Book Club | “Korea: The Impossible Country”

koreatheimpossibleO livro de Daniel Tudor –  “Korea: The Impossible Country” – conta a história de um país que tinha muito para dar errado mas acabou numa das mais impressionantes histórias de desenvolvimento económico e progresso social da era moderna.

Daniel Tudor, é britânico e correspondente da The Economist na Coreia do Sul e de forma magistral percorre a história coreana, visitando a “alma” da nação, o seu passado de nação frágil submetida ao domínio dos vizinhos gigantes China e Japão, a sua relação com a religião e com misticismo e o compromisso nacional com a educação de qualidade. Tudor aborda ainda como a segunda guerra mundial dividiu o país, propiciou a guerra civil que culminou com a intervenção das potências mundiais. A derrota do Japão na segunda grande guerra levou à divisão da península em dois países distintos: a norte a República Popular Democrática da Coreia que de democrática não tem nada e parece inspirar-se na Oceania do clássico “1984” de George Orwell e a sul a República da Coreia, comummente chamada de Coreia do Sul.

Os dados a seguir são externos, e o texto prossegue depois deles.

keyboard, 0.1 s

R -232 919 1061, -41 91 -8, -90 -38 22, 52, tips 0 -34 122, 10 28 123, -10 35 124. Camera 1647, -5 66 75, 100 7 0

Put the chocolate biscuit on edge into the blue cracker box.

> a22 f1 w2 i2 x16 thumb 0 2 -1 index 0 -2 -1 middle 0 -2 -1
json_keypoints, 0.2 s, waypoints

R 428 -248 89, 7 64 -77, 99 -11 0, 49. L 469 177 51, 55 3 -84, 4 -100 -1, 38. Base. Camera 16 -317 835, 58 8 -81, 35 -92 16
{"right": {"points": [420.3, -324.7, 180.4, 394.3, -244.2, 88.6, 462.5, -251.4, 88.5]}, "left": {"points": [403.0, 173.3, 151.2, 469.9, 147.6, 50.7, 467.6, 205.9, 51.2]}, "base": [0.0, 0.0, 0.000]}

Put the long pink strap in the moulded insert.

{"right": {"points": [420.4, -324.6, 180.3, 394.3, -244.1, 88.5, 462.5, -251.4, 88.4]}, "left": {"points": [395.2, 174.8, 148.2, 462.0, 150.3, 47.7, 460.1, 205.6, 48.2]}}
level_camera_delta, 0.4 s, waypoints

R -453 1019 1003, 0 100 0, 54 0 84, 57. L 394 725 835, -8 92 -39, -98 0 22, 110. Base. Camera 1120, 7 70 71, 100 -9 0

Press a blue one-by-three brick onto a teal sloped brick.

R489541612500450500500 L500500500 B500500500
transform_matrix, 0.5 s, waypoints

A Coreia do Sul dos primeiros anos pós-divisão viu a liderança alternar entre diferentes líderes autoritários como Syngman Rhee e Chang Myon apesar da presença e apoio dos Estados Unidos que administraram o país entre 1945 e 1948. Contudo, o país mostrou-se desde o início comprometido com o desenvolvimento e procurou usar da melhor forma o seu principal activo: as pessoas. Ainda sob liderança autoritária de Park Chung-hee, que tomou o poder em 1961, a Coreia do Sul começou a dar passos mais decisivos. A boa base de formação aliada à um conjunto de políticas orientadas para o mercado (com forte pendor exportador) deu sustentação ao milagre coreano cujos progressos anos mais tarde foram igualmente sentidos a nível dos direitos civis dos cidadãos, sendo que a Coreia do Sul de hoje não só é um dos países mais ricos da Ásia (e do mundo) como é uma democracia liberal.

Daniel Tudor apresenta também no seu livro algumas questões que se apresentam como desafios para a Coreia nos próximos anos a nível político (como a relação com a vizinha Coreia do Norte) e a nível económico (o domínio exercido sobre a economia pelos grandes conglomerados – chaebol – como a Samsung e Hyundai). Contudo, a principal lição que se retira do livro é o valor da educação de qualidade combinada com políticas orientadas para produção de bens e serviços competitivos a nível global. O início proteccionista da política comercial coreana deu espaço na década de 1980 à uma abordagem mais liberal de forma a melhorar a qualidade da produção local por via da concorrência externa e assim competir a nível global e os resultados estão à vista de todos pela presença de marcas coreanas no mundo tecnológico e nas indústrias automóvel e petrolífera.

A pequena economia rural dos anos 1950 sobreviveu à guerra, à tentativa de ocupação da Coreia do Norte, aos primeiros anos de governos autoritários falhados e conseguiu tornar-se num país industrializado e rico, quase totalmente urbanizado que é referência nas mais variadas áreas da vida social e económica como cinema, desporto, tecnologia, música, indústria pesada e tantos outros. A Coreia de 1950 era pobre e rural, com uma história de ocupação externa, guerras e humilhação como muitos países africanos que começaram a tonar-se independentes na década de 1960, mas as semelhanças partilhadas há cerca de 60 anos deram lugar à um contraste gritante a desfavor dos países africanos, a instabilidade política continuou a ser partilhada por muitos anos depois de 1960, apesar da economia coreana não ter parado de desenvolver-se quando em África o retrocesso económico virou norma.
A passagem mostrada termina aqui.